Bootloop fault code page not present

A few days ago I got an alert that the system had an unexpected restart but nothing was wrong so I just kind of ignored it. The system is behind a UPS so the random restart wasn’t due to power loss. The next day I realized it was stuck in a boot loop with a message before restarting

fault code = supervisor read data, page not present
processor eflags = interrupt enabled, resume, IOPL = 8
curret process = 5 (txg_thread_enter)
trap number = 12
panic: page fault
cpuid = 8

The system would no longer boot so I tried installing TrueNAS Core on a new partition as an upgrade, but the same issue happened. I then tried doing a clean install and while I could get to the GUI as soon as I tried to import the pools the system would restart and go back to the same error. I tried following a few different solutions found on the forum like importing as readonly but it did the same thing. After reinstalling TrueNAS when I try to import the pool it says poolname not found, and when I try to list the pools it only shows boot-pool, unless its a clean install I can see the pool through the GUI. So maybe I’m just using the wrongs commands since I’m not very familiar with this.

I’ve had the system running for over a year without any problems so I’m not sure what happened since I didn’t do any updates or anything like that when it started happening. Below are my system specs. Its been a while since set it up but I’m pretty sure its setup as RAIDZ2, but could be RAIDZ1.

Does anyone have any ideas how to fix this?

What I tried :
Ran S.M.A.R.T. test on all drives and it passed without any errors
Ran MemTest and it passed without errors
Upgrading TrueNAS Core from previous installation
Installing TrueNAS Core from scratch
Importing pools as readonly

System Specs
Motherboard : MSI PRO B660M-A Micro-ATX
RAM : 2x 16GB DDR4 3600 CORSAIR Vengeance
CPU : Intel Core i5-12600K
Storage : 8x Seagate 10TB IronWolf SATA III, 1x 500GB SSD (for running TrueNAS)
Expansion cards : 1x 10GB PCI-E Network Card (onboard had issues), 1x M.2 PCIe 6 x SATA Adapter Card (motherboard doesn’t have enough SATA ports)

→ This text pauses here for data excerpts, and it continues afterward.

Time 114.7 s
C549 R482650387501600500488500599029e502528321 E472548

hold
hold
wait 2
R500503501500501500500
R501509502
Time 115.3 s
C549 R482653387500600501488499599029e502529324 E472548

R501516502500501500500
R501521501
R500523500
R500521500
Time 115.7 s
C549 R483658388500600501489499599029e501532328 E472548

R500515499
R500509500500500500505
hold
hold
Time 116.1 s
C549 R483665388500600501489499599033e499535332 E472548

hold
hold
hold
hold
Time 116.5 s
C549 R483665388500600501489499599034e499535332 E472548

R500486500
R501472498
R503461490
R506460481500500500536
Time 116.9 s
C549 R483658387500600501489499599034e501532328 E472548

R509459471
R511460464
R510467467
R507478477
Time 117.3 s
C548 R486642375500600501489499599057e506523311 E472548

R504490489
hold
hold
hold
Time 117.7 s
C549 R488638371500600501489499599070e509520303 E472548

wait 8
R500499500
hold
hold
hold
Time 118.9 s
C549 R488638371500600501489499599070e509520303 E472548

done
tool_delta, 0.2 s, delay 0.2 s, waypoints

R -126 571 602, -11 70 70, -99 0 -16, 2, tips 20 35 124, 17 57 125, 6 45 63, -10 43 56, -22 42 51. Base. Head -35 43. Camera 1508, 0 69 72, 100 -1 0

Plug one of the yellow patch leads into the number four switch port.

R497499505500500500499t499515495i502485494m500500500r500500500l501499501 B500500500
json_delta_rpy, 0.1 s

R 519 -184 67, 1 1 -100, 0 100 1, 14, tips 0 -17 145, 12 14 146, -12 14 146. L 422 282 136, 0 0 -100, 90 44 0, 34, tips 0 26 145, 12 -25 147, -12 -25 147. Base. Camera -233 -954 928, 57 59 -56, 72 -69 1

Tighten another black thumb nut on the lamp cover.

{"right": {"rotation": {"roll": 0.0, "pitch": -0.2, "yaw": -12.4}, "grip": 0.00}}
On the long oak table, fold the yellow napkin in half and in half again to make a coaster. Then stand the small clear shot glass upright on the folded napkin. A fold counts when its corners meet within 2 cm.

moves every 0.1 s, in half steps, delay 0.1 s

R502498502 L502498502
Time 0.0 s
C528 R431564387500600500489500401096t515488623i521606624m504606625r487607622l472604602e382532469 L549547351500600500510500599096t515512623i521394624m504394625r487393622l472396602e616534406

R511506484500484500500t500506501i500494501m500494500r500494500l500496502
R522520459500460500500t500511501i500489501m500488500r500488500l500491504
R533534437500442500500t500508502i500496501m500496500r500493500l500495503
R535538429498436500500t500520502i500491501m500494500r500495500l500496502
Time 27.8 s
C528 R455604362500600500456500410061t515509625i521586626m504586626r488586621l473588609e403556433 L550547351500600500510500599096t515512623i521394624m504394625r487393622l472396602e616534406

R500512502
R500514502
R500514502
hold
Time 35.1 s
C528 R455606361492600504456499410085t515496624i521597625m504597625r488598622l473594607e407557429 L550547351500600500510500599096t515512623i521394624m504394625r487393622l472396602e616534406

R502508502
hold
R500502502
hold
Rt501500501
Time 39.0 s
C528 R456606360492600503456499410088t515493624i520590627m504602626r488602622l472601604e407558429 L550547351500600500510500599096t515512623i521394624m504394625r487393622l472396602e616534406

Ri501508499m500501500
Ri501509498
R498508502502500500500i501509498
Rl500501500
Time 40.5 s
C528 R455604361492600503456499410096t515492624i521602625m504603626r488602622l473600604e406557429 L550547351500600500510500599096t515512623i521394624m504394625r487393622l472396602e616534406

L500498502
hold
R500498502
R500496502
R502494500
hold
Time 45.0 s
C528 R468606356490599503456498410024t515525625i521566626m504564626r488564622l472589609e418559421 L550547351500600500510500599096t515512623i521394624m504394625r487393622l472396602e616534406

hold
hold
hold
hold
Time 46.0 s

1x M.2 PCIe 6 x SATA Adapter Card

Verify it actually works/is still working, seems like common link between memory corruption and intermittent disk availability.

  • Are physical drives visible in truenas (not pool)
  • does lspci show you whatever controller is on that card?
  • is it overheating, is it seated properly?

Supervisor read data, page not present is usually sign of bad memory, but the thing can be caused by misbehaving controller that corrupts working memory as consequence. Garbage in, garbage out.

I messed around with the NAS today and unplugged 4 of the drives and tried to boot the system which worked because it couldn’t import the pool. Once I plugged them back in it began to work again with all drives showing up. The pool showed “Online (Unhealthy)” so I ran zpool status and 2 of the drives had a 1 under the UM column. Not sure if that’s supposed to be CheckSum or not but it was just the two letters.

After clearing the errors it is showing everything is fine now so I’m wondering if it has to do with the SATA adapter, or could it be something with the drives themselves? I don’t think they’re overheating as there’s pretty good air flow on the whole system.

When I ran Ispci there are two SATA controllers. One is ASMedia Technology Inc., and the other SATA controller is Intel. I’m going to guess ASMedia is the adapter card.